We think that ulcers should be treated and allowed to heal prior to the performance of reconstructive procedures. Ulcer management involves off-weighting of the affected area and débridement of necrotic tissue, which harbors bacteria and impairs healing. Osteomyelitis should be treated intensively and should resolve prior to the placement of orthopaedic implants. We do not believe that diabetic foot ulcers can be adequately isolated from the surgical field to prevent contamination of the arthrodesis site or hardware. It is also our opinion that, if an ulcer does not heal with the standard treatments that we have outlined, it is likely that there is an underlying biological problem that has not been resolved, suggesting that aggressive surgical correction with internal fixation may be contraindicated. Those patients may be better served by primary amputation.
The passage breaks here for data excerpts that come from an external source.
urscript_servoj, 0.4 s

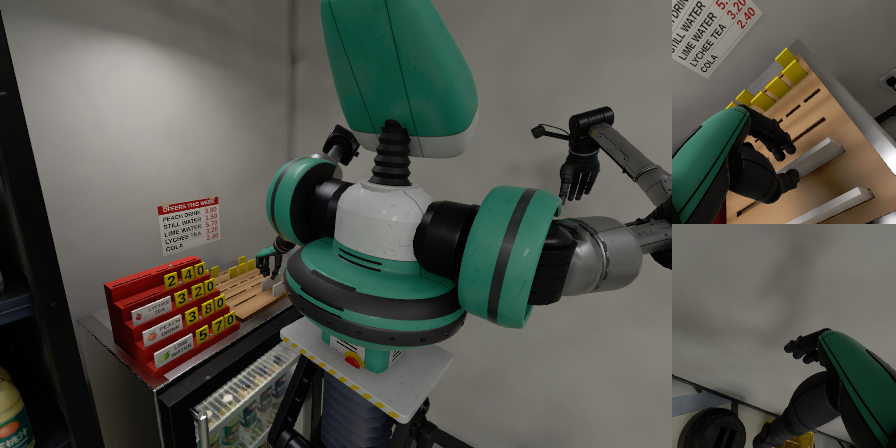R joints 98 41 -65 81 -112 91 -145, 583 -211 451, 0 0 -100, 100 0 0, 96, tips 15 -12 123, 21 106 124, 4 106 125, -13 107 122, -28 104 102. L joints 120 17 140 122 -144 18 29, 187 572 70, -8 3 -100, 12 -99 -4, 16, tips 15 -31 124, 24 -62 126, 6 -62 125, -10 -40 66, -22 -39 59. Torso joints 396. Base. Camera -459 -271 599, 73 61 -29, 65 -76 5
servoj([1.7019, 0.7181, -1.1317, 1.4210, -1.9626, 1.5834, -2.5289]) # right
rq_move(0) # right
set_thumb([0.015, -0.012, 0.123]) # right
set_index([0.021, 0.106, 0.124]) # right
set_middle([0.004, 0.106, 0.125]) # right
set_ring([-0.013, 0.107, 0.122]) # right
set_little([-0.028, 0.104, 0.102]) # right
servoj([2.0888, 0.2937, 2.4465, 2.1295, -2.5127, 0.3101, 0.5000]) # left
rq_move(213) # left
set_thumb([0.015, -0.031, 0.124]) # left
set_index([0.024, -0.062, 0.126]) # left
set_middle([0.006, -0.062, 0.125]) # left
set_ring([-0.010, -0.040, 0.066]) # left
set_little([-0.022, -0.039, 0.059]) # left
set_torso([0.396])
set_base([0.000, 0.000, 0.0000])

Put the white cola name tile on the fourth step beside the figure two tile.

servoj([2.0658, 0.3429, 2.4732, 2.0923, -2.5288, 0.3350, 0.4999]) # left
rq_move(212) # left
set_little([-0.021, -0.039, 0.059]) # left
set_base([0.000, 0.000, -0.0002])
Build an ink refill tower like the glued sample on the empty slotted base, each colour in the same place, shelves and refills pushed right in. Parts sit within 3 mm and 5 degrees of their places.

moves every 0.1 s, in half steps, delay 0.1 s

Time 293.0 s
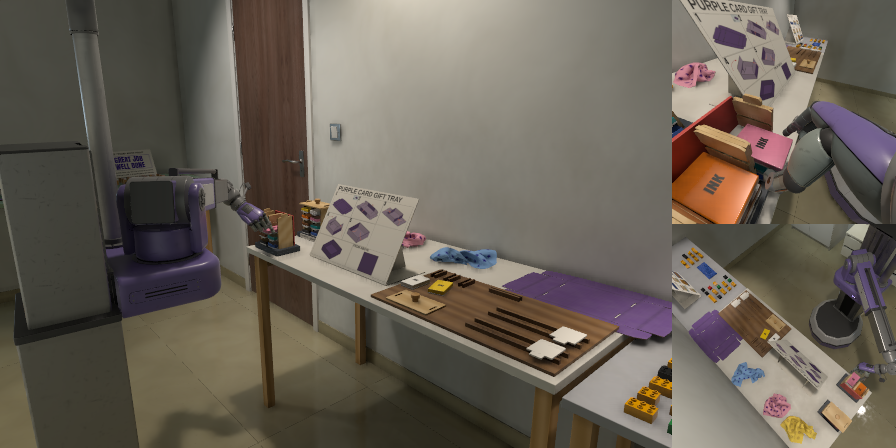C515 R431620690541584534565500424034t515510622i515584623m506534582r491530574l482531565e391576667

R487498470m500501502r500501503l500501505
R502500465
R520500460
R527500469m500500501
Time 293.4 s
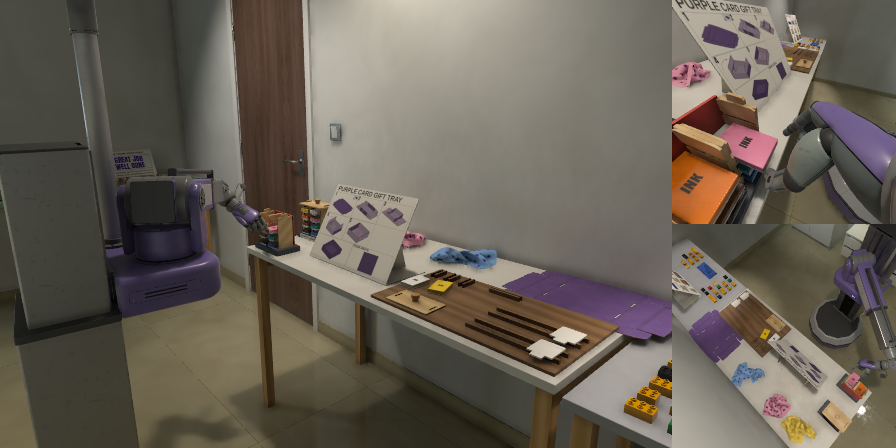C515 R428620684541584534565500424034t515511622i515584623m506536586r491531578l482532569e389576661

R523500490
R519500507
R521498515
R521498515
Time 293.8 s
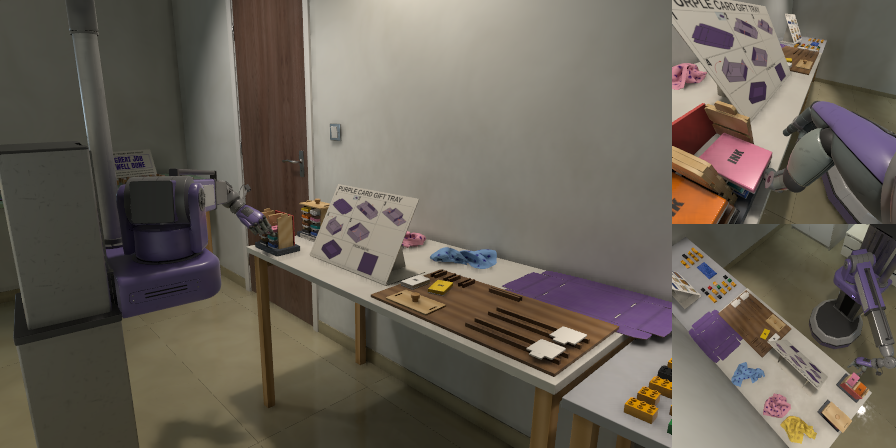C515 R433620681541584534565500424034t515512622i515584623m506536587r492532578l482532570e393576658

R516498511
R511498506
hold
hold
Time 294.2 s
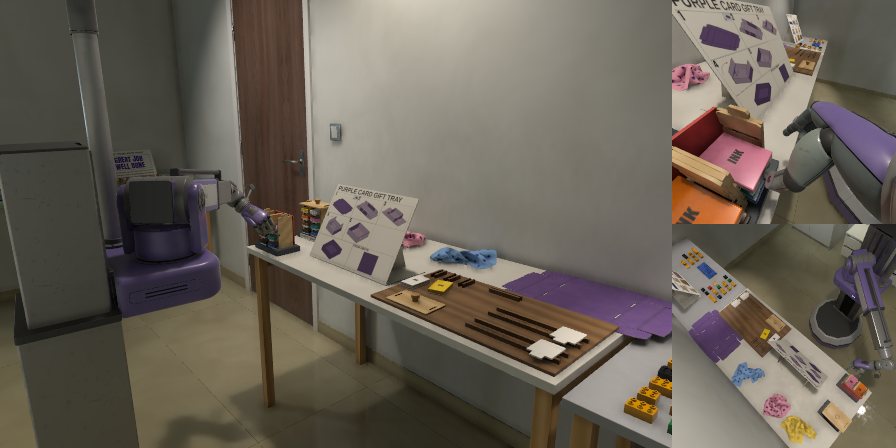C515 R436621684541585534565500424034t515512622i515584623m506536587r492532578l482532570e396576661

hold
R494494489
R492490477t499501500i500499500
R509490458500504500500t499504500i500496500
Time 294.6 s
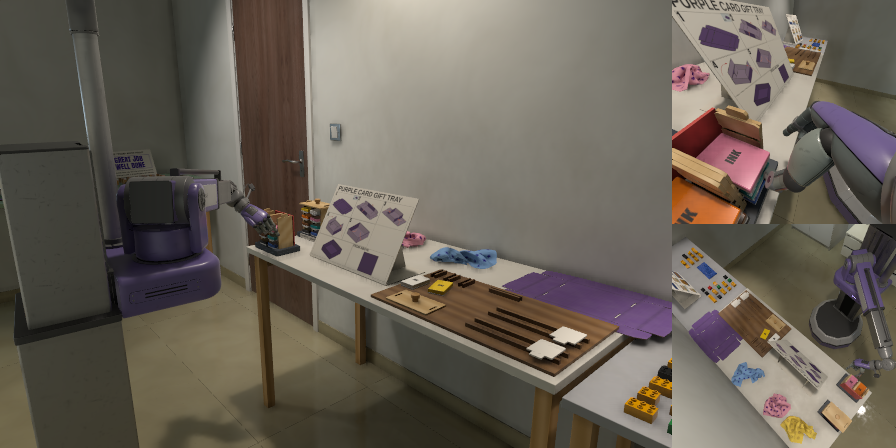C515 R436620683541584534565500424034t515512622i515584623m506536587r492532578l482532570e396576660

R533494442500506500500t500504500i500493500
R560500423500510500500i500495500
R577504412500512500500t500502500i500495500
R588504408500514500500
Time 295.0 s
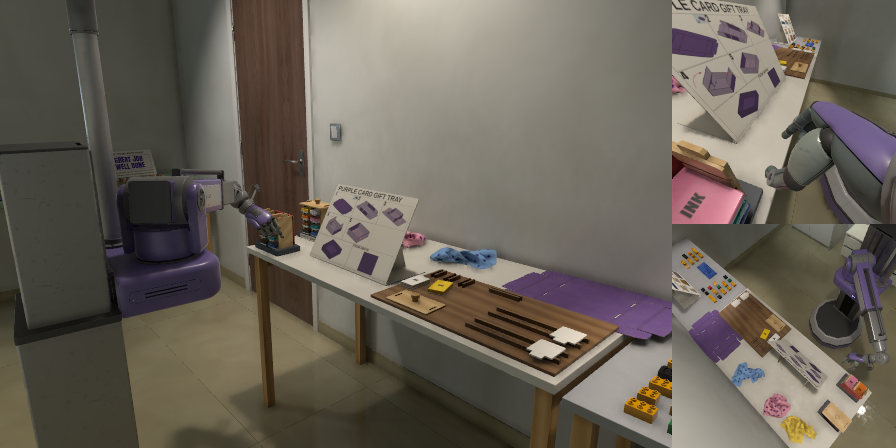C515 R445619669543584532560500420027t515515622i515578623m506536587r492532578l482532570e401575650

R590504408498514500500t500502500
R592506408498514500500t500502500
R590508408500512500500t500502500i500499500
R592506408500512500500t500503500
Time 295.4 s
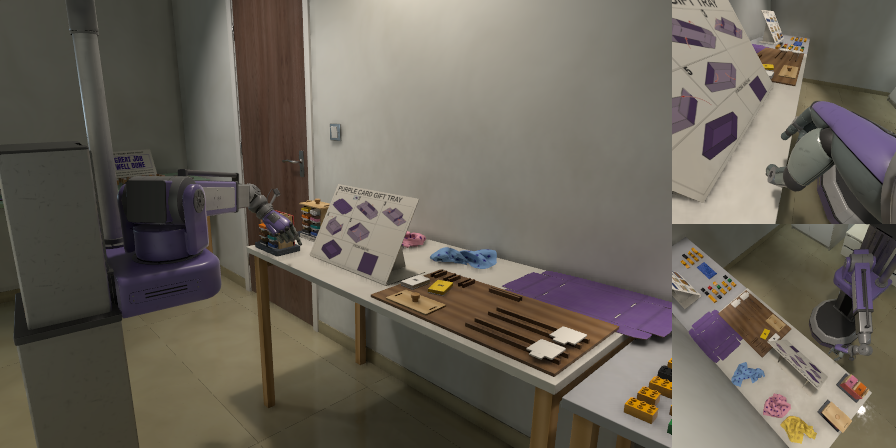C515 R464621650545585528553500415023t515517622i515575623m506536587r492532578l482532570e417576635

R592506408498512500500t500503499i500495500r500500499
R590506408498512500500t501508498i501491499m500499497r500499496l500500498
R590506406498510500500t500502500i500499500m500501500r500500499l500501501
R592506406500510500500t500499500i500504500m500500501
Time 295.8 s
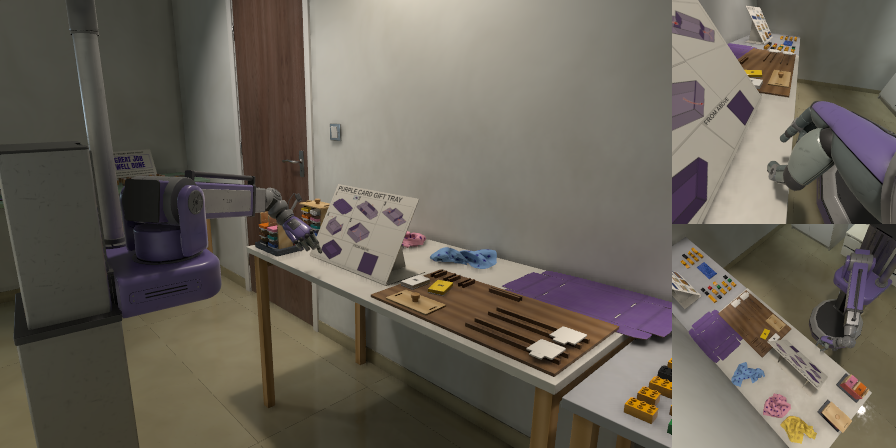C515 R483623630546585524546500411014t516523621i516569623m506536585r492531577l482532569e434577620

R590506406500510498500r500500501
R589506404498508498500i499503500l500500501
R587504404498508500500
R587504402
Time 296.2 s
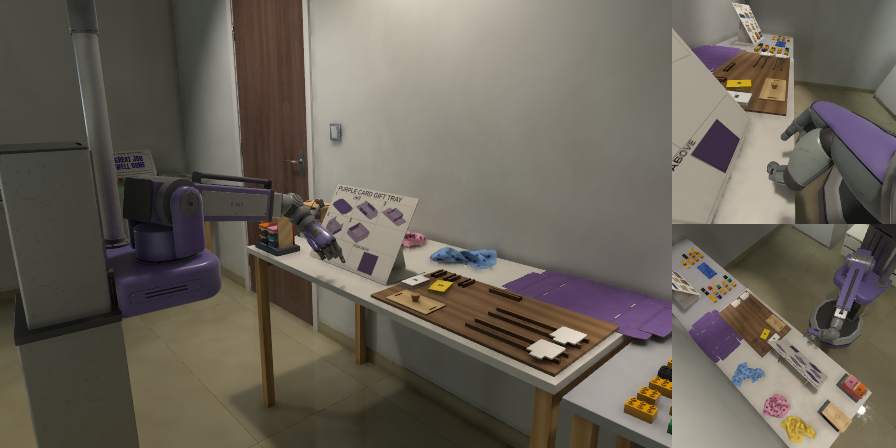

The osseous dissolution, fragmentation, and osteoporosis that occur in patients with neuroarthropathic conditions increase the technical demands of midfoot reconstruction. Recurrence of the deformity and nonunion were reported as common sequelae of attempted arthrodesis in earlier series12,13,15,18,19,24. Adequate fixation requires the achievement of purchase in unaffected bone both proximally and distally as well as bridging the area of deformity and bone dissolution. The use of long plantar plates for fixation of these deformities, with the fixation spanning the medial and lateral columns and bridging the arthropathic region, has been described15,19. The plates act in tension during weight-bearing and have been shown to have superior mechanical properties when compared with crossed-screw and more standard dorsal and medial plate techniques. One concern that we have about plantar plate techniques is the amount of soft-tissue stripping needed for exposure. While this technique is promising, additional clinical studies are needed to support its use.
The technique described in this series avoids extensive plantar exposure and facilitates deformity reduction. Osseous resection and alignment of the arthrodesis site are performed under direct vision although with limited exposures. The axial position of the intramedullary screws provides stability and compression of the arthrodesis site, with the avoidance of cortical stress risers that can occur with plates or with obliquely placed screws14. The degree of deformity correction achieved, the maintenance of that correction, and the final fusion rate in this series compare favorably with the results in other published series9,11-13,15,17-19,22,23. Furthermore, all of the patients were able to return to wearing off-the-shelf or extra-depth shoes with an accommodative orthotic device, and there was a relatively low rate of recurrent foot ulceration30,32.
This series demonstrates that surgical correction of neuropathic midfoot collapse with arthrodesis involving utilization of multiple intramedullary axial screws is a viable surgical approach for limb salvage in these patients.